Ireland, with 3.8 million people - almost the same as our population - paid £129 million ($340 million) in grants to new foreign investors last year and £220 million ($580 million) in venture capital, training and research grants and advice to domestic businesses.
Australia spent $A155 ($206 million) million on export assistance, including grants for business representatives overseas, marketing trips, trade fairs and websites.
But the Business Roundtable believes even New Zealand's "puny" $100 million will damage our economy because it will tax "winners" to support economic "losers" who could not survive without subsidies.
In other articles today and during the rest of this month, the Weekend Herald will examine some of the policies that have been tried in the past, or are being used overseas, to generate high-paying work and reverse our long-term relative decline.
As Dr Wilson's students show, the context is global. For the first time in history, young people now see their future not primarily as the citizens of any country or empire, but as human beings who will choose where to live on the basis of their own economic, social and environmental values.
In the past 15 years, restrictions on trade and capital movements have come down almost everywhere. Cheaper air travel, telephones and the internet have made people more willing to move.
As a remote, island region, New Zealand always has lost many of its brightest to big cities overseas. Globalisation means we are sure to lose more.

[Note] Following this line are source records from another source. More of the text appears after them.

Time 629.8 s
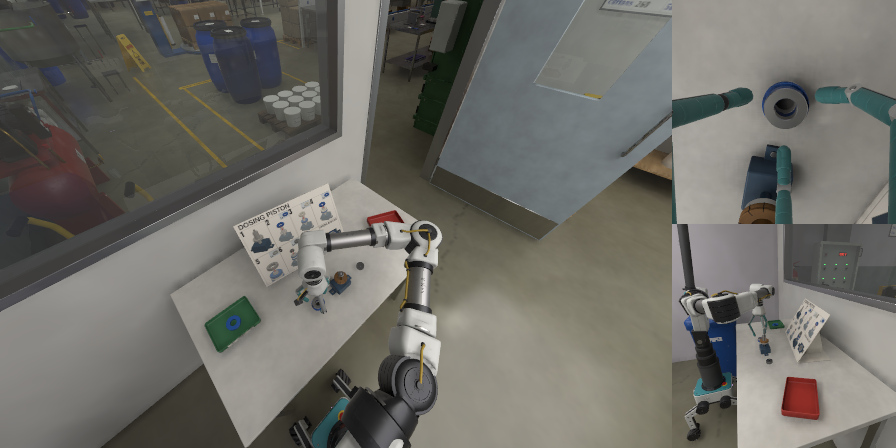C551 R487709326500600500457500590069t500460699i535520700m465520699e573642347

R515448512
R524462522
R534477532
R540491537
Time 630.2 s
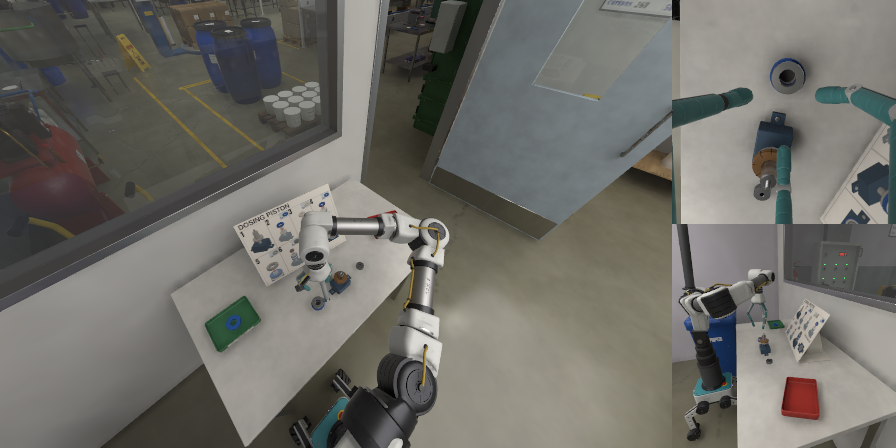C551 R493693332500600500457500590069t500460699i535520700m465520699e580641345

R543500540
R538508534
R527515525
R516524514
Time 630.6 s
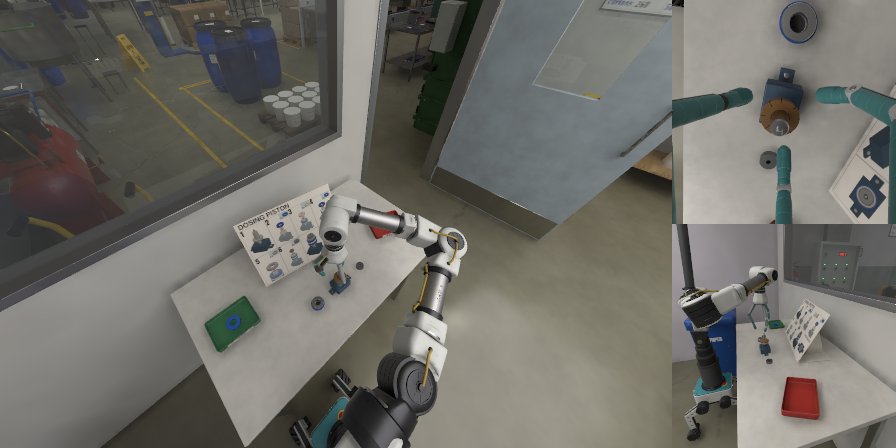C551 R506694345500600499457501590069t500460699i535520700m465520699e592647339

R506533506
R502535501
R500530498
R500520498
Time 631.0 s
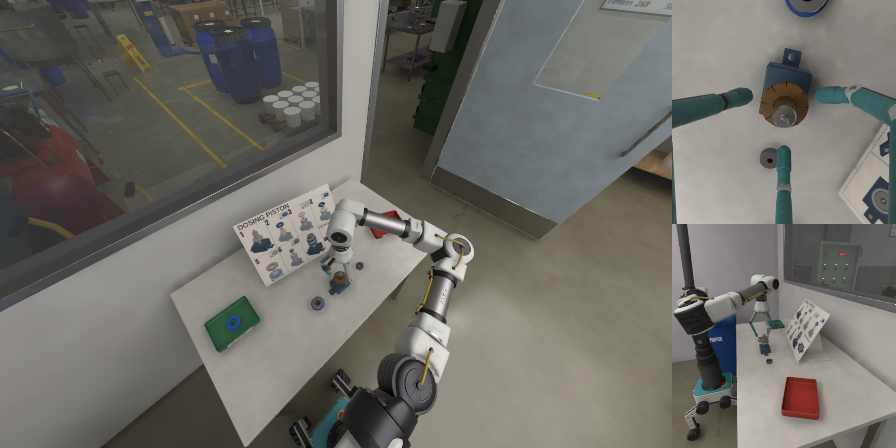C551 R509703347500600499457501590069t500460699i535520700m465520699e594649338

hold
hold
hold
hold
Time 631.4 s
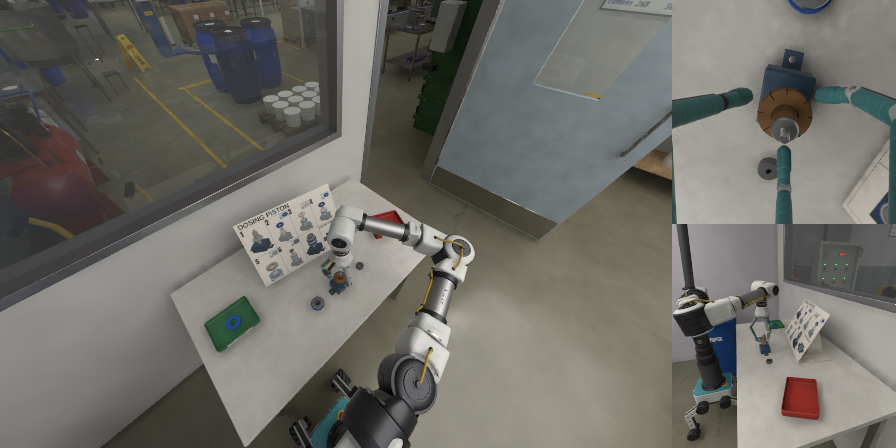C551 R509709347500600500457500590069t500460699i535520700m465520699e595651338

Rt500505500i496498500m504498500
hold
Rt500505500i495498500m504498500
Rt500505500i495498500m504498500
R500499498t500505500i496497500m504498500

If we care for our young people, we will ensure that they are as well prepared as possible for that global world. Some will choose to live in New Zealand. They - we - may be drawn here, or drawn back, by family and cultural ties, other social factors such as a caring and tolerant society, a good education system, a relatively unspoilt environment, space and the weather, as well as reasonable living standards.
Keith Phillips, who came from southern Africa and now runs IT Capital from Auckland with offices on three continents, says: "A lot of it is to do with people. The people are intelligent, well educated, outwardly thinking, internationally mobile, creative, innovative. And a lot of it is to do with the beautiful country."
So the economic challenge for those who choose to live here is not necessarily to earn as much as people in New York or Silicon Valley, but to create businesses and social organisations that generate whatever living standards we seek for everyone who wants to work here.
Exactly what standards we aspire to can be found only by trial and error. But they are almost certainly significantly higher than our present standards.
How we can lift our standards, and share them with everyone who lives here, is the challenge this series will address.